During the NBA Finals, John Karalis of Red's Army will be contributing to Project Spurs during the San Antonio Spurs' chase for title number five.
Amidst the chaos of a broken play, San Antonio Spurs guard Tony Parker just kept going.
Picks came and went. He was shut off trying to exploit a switch by Chris Bosh. After 15 seconds of dribbling, driving, twisting, and turning, he was on the floor. With two seconds left on the shot clock, he looked like this:
But he just kept going. Even with LeBron James, a tight-end sized freak of nature standing over him.
At the last possible instant, Parker let go a shot so feathery soft, it was like he was shooting alone after practice.
With the world falling apart around him, Tony Parker calmly broke Miami’s back. I’d call it a miraculous shot, if it wasn’t so perfectly “Spurs.”
That shot was a microcosm of the game itself. The Miami Heat were all over the Spurs for that entire possession like they were for most of the game. There was a point in the third quarter where it looked like the Heat just needed one little extra push to pull away and win comfortably. They never could, just like they couldn’t stop the Spurs even with the best player in the world standing over a prone Tony Parker and a few grains of sand left in the hourglass.

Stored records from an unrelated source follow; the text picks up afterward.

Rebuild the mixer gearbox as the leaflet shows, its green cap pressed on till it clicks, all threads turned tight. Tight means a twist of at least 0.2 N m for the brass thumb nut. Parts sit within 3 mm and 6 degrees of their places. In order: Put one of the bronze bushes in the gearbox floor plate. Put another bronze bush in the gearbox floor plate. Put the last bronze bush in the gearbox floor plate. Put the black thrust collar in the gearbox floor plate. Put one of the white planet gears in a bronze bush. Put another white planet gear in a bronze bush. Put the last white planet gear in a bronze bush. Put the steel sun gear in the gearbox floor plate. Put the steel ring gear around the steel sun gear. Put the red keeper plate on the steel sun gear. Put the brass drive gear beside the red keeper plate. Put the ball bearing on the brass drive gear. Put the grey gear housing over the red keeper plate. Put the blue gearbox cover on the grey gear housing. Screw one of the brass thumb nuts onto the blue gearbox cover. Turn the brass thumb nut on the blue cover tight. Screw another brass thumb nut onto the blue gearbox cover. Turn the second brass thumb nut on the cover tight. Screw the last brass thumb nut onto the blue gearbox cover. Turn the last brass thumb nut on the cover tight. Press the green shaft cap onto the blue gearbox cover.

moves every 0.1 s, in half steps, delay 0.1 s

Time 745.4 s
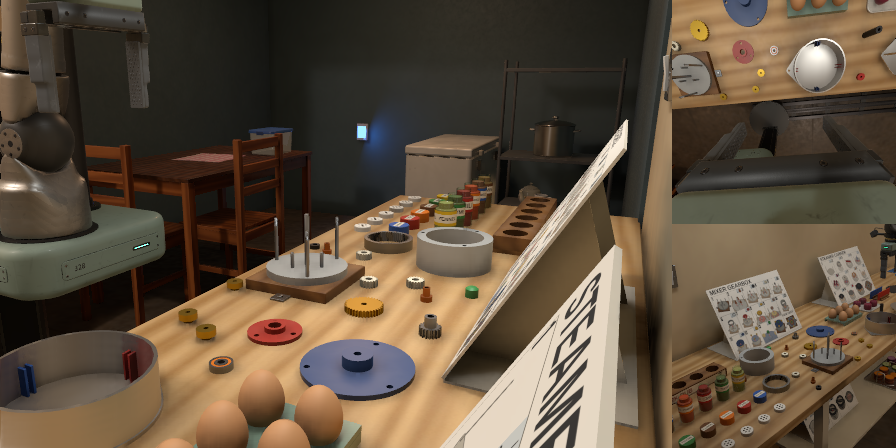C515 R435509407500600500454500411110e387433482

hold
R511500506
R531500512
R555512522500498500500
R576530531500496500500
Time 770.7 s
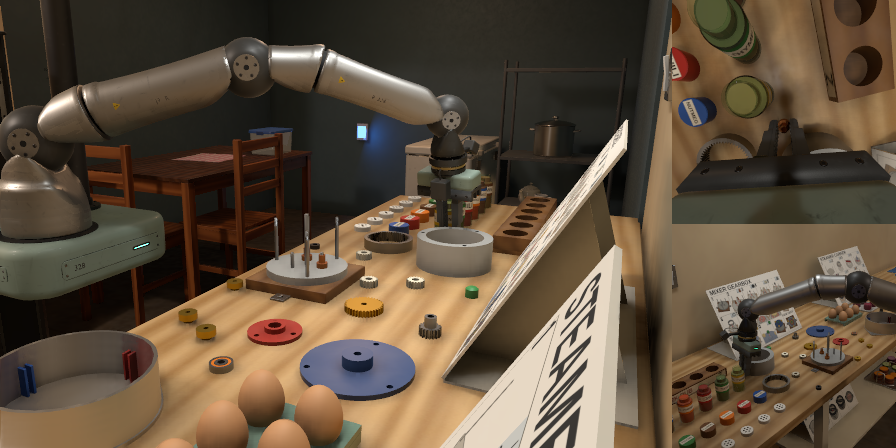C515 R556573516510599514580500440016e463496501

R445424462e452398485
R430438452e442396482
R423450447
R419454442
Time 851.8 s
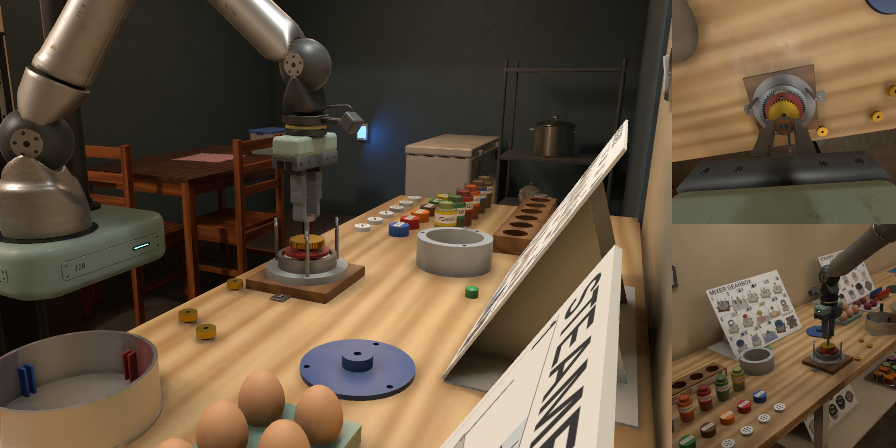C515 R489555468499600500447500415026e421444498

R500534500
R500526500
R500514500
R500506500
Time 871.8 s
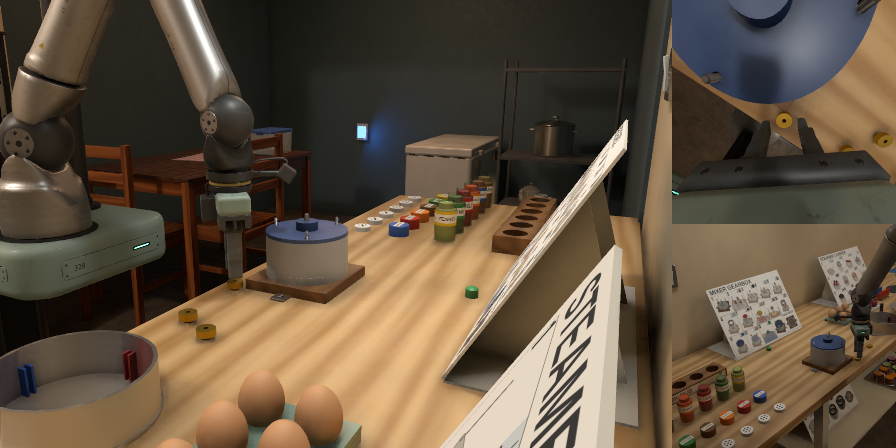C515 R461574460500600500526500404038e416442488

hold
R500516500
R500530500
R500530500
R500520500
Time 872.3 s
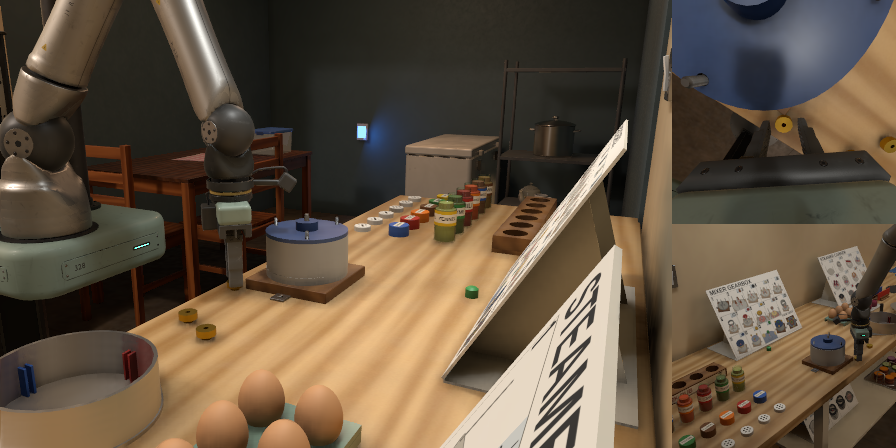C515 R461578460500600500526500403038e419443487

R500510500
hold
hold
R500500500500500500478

In the fourth, the Spurs just did Spurs things. Calmly, and without fear of failure, the Spurs marched back and took control. They didn’t need to be in control for all 48 minutes. They, like Parker as he found room under LeBron’s outstretched left arm, just needed to be in control for enough time at the end.
“It's a 48‑minute game,” said Gregg Popovich after the game. “In the NBA things go back and forth many, many times. The ability to move on to the next play is what's really important, if a team wants to be really good.”
That’s what it’s really about. That’s what experience does for you. That’s what deadpan personalities like Kawhi Leonard and Tim Duncan do for you. They are never too high, never too low. The next play comes quickly, and they are rarely unprepared for it.
Each great play over the course of 48 minutes is nice, but it means nothing unless you can follow it up on the next possession. Just look at the first basket of the game.
Tim Duncan’s pass from the top of the key was terrible. Miami stormed out in transition, and Dwyane Wade set an already amped Heat crowd into a frenzy with a monster two-hand slam. The Heat were feeling it right out of the gates. The building shook. And…..
…the Spurs rattled off the next nine points.
Never too high. Never too low.
The Heat never could push their lead into double-digits. They never could put away those old guys in silver-and-black. Their chance to hold home court slipped out their grasp when Parker inexplicably slipped past LeBron.
“I think at this point my mind was just blank,” said Duncan, displaying the type of calm that makes the Spurs so damn dangerous, and so damn good.
“I just wanted him to get a shot up in the air. I was trying to get position on the board, trying to work Bosh up the lane a little bit, so I could get back to the board. “
Monks meditate for hours trying to achieve “blank,” and here’s Duncan thinking and reacting with total clarity within the chaos of the last few seconds of a two-point NBA Finals game. His point guard is on the floor with LeBron right on top of him and Duncan is still two steps ahead thinking “here are the things I have to do in these few seconds to help us win if he misses.”
That’s so Spurs of him.
Of course, Parker didn’t miss.
“At the end I was just trying to get a shot up,” said Parker. “It felt good when it left my hand. I was happy it went in.”
Happy. But not too happy. They’ll save that kind of happy for the locker room, three wins from now, when there isn’t a “next play” to be worried about.